In the government data sharing space there is a lot of contract first development happening.  The NIEM IEPD process encourages developing both the business need and data schemas before you begin coding the exchange.  I think this is a great approach to take and helps everyone from the business analysts to the technical analysts understand the exchange, the data to be exchanged, and the overall process. 

Having an open source tool like WSCF is a great addition to your toolbox when interop is key.

As I migrated a soon-to-be-released open source project to it’s new solution I used WSCF to generate all the classes and service stub.  The following are some tips I have when you are using WCF + XmlSerializer; these really have nothing to do with WSCF, you will get the same if you use SvcUtil directly.  That said I think WSCF generates the classes from the schemas with a lot less effort and actually better than Svcutil directly.

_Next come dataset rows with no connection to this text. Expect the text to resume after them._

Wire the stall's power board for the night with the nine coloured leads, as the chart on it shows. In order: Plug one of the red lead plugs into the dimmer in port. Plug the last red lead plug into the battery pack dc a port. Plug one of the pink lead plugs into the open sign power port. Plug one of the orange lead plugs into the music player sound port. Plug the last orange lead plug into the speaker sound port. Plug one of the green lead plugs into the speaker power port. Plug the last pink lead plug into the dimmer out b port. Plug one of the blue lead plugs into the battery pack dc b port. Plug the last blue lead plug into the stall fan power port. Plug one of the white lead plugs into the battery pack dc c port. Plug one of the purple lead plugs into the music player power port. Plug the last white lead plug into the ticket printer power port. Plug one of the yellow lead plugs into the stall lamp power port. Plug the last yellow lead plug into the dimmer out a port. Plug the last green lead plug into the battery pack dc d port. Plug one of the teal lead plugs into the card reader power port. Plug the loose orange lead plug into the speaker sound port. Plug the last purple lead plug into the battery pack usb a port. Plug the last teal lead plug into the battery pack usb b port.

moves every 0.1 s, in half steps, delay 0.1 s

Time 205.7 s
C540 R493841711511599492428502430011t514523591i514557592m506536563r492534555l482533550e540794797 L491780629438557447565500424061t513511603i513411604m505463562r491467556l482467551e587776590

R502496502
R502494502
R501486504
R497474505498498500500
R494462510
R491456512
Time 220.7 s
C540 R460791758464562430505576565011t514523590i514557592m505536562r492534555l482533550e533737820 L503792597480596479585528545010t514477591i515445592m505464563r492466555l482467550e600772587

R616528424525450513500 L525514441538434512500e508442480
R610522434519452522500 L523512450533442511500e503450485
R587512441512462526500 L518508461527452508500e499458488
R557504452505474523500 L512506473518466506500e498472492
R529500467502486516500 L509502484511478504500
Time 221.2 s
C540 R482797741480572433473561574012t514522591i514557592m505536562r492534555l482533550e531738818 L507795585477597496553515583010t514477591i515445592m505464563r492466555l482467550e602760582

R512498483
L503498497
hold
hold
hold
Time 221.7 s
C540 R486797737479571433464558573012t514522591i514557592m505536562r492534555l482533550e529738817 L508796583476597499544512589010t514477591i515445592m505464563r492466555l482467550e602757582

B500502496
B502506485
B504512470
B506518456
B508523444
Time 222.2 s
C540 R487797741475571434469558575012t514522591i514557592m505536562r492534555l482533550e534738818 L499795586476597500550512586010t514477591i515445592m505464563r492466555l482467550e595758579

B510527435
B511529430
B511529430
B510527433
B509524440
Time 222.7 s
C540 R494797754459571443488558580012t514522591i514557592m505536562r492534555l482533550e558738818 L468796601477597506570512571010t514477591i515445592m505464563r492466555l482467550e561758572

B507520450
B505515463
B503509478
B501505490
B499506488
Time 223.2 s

Tips for WCF + XmlSerializer

Tip 1: For types that are marked with a MessageContractAttribute and IsWrapped=True, if you inherit from a base class that exposes a public XmlSerializerNamespaces property the namespaces are not properly serialized.  XmlSerializerNamespaces are used when you want to control the namespace prefixing and output during serialization.  This is accomplished by creating a public field with the name "xmlns" and marking it up with the XmlNamespaceDeclarationAttribute.  The XmlSerializer uses the presence of this field to output the Xml Namespaces and the associated prefixes within the element from the object in the object graph where the attribute was applied.

Tip 2: If you have a class marked with the MessageContractAttribute and you inherit from a base class within that class then the base class must also be marked with the MessageContract attribute.  WCF gives you a nice error message explaining this because it is unable to start the service.

Tip 3: In some cases both SvcUtil and WSCF generate ReplyAction="*" on the WSDL.  This could potentially make it fail in an interop scenario.  Not exactly sure what causes that but in any case, if you have trouble then remove that from the service contract.  A tell tale sign is that when you view the WSDL page for your service you do not see any of the operations listed.